Al noroeste de Patones, a unos 75 kilómetros de Madrid capital, se encuentra Buitrago del Lozoya, otra de las joyas rurales de la Comunidad. Situado en un emplazamiento privilegiado, este pueblo es un viaje al medievo inmerso en la apacible belleza del Valle del Lozoya, río que discurre a los pies de su recinto amurallado -el conjunto fortificado más singular y mejor conservado de la Comunidad de Madrid- rodeado por el río Lozoya, en plena sierra y que durante la Edad Media y muchos siglos después mantuvo su importancia como enclave defensivo. Su conjunto histórico y monumental fue reconocido en 1993 y declarado Bien de Interés Cultural, donde destacan la iglesia de Santa María del Castillo, el jardín Medieval, el castillo de los Mendoza o el Museo Picasso, en la plaza del mismo nombre y situado en los bajos del Ayuntamiento. Este museo, con una historia muy particular, fue creado gracias a la donación de las obras de Eugenio Arias, peluquero, gran amigo del pintor y que ahora están disponibles para el visitante.

©AIR DRONE_Comunidad de Madrid

Gastronomía típica que nunca falla

Los sabores de la Sierra Norte parecen estar en conexión con la tierra y sus gentes cuyos ingredientes son los productos de calidad y de cercanía, de una gastronomía basada en el aprovechamiento ganadero y agrícola y en los productos de temporada como legumbres o frutas, sin olvidar sus exquisitos quesos, vinos, mieles…

La gastronomía de la Sierra Norte es otro de sus grandes atractivos. Los productos locales, frescos y de calidad, son la base de una cocina que combina tradición y buen sabor. Platos como las judías blancas con oreja y pata de cerdo, las migas dulces, el cocido o los mantecados son imprescindibles para quienes desean probar lo mejor de la cocina serrana y todo ello regado por vinos de calidad y personalidad. No hay que perderse la oportunidad de visitar alguna de las bodegas locales, donde se puede probar alguno de sus tempranillos como el de la bodega de Viña Bardela.

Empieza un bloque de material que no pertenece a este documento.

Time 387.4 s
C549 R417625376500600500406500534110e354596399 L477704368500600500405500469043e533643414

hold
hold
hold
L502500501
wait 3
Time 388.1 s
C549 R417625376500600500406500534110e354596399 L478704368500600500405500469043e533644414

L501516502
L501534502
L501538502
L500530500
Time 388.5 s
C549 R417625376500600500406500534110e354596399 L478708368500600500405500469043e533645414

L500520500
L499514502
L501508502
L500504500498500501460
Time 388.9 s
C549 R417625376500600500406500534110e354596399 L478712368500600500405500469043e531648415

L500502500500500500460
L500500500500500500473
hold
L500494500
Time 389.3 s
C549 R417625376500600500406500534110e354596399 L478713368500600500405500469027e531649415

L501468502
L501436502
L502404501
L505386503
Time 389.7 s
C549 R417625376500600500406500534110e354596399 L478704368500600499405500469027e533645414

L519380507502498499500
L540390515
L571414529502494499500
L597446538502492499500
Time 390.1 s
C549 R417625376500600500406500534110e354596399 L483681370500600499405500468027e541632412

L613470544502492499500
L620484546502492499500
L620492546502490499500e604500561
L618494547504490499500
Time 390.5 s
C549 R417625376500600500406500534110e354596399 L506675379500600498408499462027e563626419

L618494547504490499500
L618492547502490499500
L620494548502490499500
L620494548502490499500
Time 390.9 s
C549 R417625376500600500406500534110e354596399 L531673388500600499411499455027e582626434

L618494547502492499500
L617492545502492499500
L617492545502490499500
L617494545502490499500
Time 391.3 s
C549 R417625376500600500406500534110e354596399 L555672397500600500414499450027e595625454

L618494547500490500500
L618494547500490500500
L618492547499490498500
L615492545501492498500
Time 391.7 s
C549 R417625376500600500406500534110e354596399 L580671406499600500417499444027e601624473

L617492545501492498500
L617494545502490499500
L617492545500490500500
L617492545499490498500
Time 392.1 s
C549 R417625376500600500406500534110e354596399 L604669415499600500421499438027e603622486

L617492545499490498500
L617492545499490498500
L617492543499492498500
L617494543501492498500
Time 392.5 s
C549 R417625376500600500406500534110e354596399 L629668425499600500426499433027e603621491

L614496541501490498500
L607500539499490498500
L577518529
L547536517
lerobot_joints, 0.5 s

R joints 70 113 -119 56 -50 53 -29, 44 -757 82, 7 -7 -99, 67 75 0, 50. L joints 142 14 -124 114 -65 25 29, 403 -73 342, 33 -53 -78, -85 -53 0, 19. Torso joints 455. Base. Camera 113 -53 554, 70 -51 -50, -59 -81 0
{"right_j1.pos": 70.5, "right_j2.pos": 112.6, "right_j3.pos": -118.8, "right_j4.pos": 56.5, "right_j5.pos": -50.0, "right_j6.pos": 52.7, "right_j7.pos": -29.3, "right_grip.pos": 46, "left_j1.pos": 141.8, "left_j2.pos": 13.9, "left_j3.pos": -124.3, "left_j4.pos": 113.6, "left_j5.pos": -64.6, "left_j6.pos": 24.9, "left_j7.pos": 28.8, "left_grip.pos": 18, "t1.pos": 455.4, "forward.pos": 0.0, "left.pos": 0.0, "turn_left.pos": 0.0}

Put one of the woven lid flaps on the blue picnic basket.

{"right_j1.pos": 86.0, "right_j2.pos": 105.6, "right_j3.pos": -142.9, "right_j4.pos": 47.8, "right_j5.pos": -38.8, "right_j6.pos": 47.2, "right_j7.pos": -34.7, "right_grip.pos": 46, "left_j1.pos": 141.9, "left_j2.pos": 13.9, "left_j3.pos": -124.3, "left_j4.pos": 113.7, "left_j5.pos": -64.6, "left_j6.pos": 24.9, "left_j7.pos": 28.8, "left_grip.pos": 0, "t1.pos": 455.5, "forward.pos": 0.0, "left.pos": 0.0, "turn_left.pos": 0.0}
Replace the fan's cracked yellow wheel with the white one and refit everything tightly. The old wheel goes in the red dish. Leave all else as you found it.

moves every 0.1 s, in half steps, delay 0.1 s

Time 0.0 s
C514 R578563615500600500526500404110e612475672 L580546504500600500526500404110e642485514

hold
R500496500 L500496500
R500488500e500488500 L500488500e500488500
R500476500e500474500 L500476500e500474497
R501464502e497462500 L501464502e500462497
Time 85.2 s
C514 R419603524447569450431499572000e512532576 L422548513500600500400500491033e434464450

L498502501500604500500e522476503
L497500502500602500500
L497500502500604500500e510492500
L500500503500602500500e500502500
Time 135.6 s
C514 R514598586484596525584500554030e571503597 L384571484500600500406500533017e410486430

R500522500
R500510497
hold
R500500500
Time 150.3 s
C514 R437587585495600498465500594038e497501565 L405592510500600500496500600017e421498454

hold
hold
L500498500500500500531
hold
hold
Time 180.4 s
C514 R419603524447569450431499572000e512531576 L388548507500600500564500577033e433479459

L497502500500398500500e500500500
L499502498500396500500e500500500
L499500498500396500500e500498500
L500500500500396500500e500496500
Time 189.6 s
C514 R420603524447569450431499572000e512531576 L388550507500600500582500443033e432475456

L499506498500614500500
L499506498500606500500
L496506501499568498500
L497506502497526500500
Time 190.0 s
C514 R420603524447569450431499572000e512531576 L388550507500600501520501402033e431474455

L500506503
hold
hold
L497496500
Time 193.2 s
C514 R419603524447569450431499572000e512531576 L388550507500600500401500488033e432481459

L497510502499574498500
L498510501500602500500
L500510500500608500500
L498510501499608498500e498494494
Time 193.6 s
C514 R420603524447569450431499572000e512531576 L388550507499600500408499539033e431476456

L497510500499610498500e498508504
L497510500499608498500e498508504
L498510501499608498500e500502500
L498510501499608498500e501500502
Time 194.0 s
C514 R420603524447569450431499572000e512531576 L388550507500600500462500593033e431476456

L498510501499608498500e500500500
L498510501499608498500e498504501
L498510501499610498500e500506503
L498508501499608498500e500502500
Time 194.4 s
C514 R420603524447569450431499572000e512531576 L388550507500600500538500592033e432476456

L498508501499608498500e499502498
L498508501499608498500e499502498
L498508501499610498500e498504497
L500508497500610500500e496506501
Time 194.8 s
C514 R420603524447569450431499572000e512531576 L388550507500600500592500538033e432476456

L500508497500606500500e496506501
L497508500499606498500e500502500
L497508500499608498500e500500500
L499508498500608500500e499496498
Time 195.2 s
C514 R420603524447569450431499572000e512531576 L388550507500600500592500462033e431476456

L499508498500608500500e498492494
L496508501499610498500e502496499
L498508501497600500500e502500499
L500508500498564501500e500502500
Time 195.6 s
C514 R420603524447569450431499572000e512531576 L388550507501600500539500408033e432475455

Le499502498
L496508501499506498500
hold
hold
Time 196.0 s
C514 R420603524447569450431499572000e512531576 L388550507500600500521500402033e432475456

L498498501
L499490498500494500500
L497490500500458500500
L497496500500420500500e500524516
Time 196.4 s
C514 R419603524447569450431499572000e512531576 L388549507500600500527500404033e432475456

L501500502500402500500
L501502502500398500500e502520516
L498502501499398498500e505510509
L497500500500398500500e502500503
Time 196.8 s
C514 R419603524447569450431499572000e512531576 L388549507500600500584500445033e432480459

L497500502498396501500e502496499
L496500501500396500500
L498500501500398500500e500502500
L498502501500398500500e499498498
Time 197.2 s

No podemos olvidar el aceite producido en las almazaras de la región, otro de los tesoros gastronómicos de esta zona como el que elabora Aceite Fanum, en Torremocha del Jarama.

La Sierra Norte también ofrece jornadas gastronómicas, catas o cursos para quien esté dispuesto a aprender el oficio o quiera profundizar en la gastronomía local. La Escuela de hostelería de Madarcos permite empaparse desde un nivel inicial de los productos y recetas de los platos típicos de esta parte de Madrid.